Close this search box.
Close this search box.

Harvesting Speech Datasets for Linguistic Research on the Web

<<Previous Case StudyNext Case Study>>

Jump toProject ParticipantsProject Outcomes

The second audio-centric project among the Digging into Data pioneer initiatives is another methodologically focused linguistics project, Harvesting Speech Datasets for Linguistic Research on the Web, led by researchers at Cornell and McGill universities. Rather than devising a method for conducting analysis of specific transcribed speech corpora, however, the Harvesting partners focused on demonstrating a way to explore linguistic theories at “web scale,”” effectively opening up all web-based audio corpora for scholarly investigation. To handle what is for all practical purposes a limitless (and ever-changing) resource, the Harvesting team uses the power of computing to collect and organize data for testing targeted, specific theories.

The Harvesting team’s expertise is primarily in the area of prosody, or the combination of rhythm, stress, and intonation speakers use when speaking the same word sequences in different contexts. To use an example from their project proposal, a theory of prosody called “contrastive prominence” would explain the difference between the different stress patterns for the phrase “than I did” in the following two contexts:

a.     She did more than I did.
b.    I wish I had done more than I did.

To study these kinds of linguistic theories, researchers need many different examples (or “tokens”) of the same short word sequence. Traditionally methods involve producing these tokens in a laboratory, but audio data available on the web offers researchers an alternative to retrieve them from “the wild.”

Just as with the team from Mining a Year of Speech, the partners on the Harvesting project have necessarily chosen to work with audio recordings for which there are pre-existing transcriptions. However, rather than relying on human-made transcriptions, Harvesting researchers relied on transcriptions produced through automatic speech recognition (ASR). Since they are reliant on still-maturing technologies, automatically generated transcriptions contain frequent errors, but the accuracy of ASR transcriptions “is often better than 50% at the level of short, common word sequences.” For this reason, automatic transcriptions are suitable for the kinds of research that most interest the Harvesting partners, when the goal is not to obtain an exhaustive listing of every possible use of a given phrase but simply to assemble enough tokens with which to test key theories about prosody.

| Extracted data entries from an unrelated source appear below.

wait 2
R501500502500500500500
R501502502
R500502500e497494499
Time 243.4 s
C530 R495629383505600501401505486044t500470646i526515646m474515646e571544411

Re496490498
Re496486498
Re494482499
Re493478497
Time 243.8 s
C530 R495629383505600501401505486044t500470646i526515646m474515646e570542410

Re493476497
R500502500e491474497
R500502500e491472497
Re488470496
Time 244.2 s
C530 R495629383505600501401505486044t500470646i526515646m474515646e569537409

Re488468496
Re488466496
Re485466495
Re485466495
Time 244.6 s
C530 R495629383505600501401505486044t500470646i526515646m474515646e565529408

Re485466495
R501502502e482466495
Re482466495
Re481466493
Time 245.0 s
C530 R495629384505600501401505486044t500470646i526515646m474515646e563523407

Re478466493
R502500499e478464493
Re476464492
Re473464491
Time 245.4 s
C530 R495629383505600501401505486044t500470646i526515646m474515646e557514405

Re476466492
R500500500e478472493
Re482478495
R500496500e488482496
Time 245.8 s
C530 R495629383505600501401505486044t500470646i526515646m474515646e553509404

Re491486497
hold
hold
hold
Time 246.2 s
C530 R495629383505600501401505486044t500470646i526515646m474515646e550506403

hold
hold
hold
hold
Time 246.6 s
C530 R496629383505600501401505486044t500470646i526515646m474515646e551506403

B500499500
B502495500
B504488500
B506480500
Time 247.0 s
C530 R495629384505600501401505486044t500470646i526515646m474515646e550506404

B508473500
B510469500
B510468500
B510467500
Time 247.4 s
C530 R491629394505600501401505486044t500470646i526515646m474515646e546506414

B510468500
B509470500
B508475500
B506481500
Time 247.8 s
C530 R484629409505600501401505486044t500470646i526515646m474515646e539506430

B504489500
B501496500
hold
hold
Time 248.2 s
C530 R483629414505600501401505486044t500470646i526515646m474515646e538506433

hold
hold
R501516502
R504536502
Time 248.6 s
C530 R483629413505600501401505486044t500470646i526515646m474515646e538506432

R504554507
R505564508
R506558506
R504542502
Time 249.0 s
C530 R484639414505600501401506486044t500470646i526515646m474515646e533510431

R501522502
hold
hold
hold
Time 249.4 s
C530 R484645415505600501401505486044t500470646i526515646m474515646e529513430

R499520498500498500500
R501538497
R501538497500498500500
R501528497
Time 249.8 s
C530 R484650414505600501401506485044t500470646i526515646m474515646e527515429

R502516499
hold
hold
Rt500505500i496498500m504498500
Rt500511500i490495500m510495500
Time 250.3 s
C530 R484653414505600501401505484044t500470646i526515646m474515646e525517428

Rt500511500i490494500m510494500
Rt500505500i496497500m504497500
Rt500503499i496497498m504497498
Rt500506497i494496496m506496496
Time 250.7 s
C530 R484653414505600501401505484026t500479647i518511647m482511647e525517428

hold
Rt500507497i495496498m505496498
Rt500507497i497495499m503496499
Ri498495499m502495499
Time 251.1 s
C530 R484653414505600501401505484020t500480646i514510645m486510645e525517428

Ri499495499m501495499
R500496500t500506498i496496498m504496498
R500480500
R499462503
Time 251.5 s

The partners’ first goal was to develop and demonstrate a reliable technique for harvesting and analyzing audio snippets from the web. As the team explains in detail in the white paper, their harvesting technique is a multi-step process that is a combination of computationally intensive and manual work. First, the researchers use command-line programs first to create a list of potential “hits” for a particular target word or phrase in a web-based audio repository, including portions of the transcript that both precede and follow those hits. Using a second script, they retrieve the relevant audio files. The two scripts that identify and retrieve audio data must be tailored to work with each online resource from which data is harvested.  The researchers use a third script to cut segments from the harvested audio that surround the target word or phrase. Using an alignment method that is essentially an earlier version of the forced aligner employed in Mining a Year of Speech, the team then matches the retrieved transcriptions to their corresponding sounds in the audio snippets. Finally, they use two different sets of machine learning techniques to analyze and classify each snippet into two pre-defined categories according to its specific prosodic features.6

The partners divided the responsibility for each step in the process according to their own areas of expertise: Mats Rooth at Cornell handled the programming required for the initial harvest of target files; Michael Wagner at McGill handled the alignment of the transcription and audio data; and Jonathan Howell, a recent Cornell graduate who worked under Rooth and who now holds a postdoctoral fellowship at McGill, handled the machine classification of the retrieved, aligned audio files. This division of labor allowed each researcher to work somewhat independently, although they communicated frequently throughout the project. In a group interview with CLIR representatives, the team observed that having one member with experience working at both partner institutions was a key advantage.

The group’s second goal was to compare the implications of web-harvested data for specific linguistic theories to the implications derived from data produced in a traditional manner, in a laboratory. The McGill-based partners assumed responsibility for producing lab data that corresponded to the harvested data sets. The team was pleased to find that the lab data supported most of the same conclusions as the web harvested data. The team took this as an affirmation of the validity of traditional data collection methods. Said Michael Wagner, “This is a little bit surprising, and a nice result because the main acoustic cues are working both in the lab and in nature. Our lab data are almost as good [as data produced ‘in the wild.’]”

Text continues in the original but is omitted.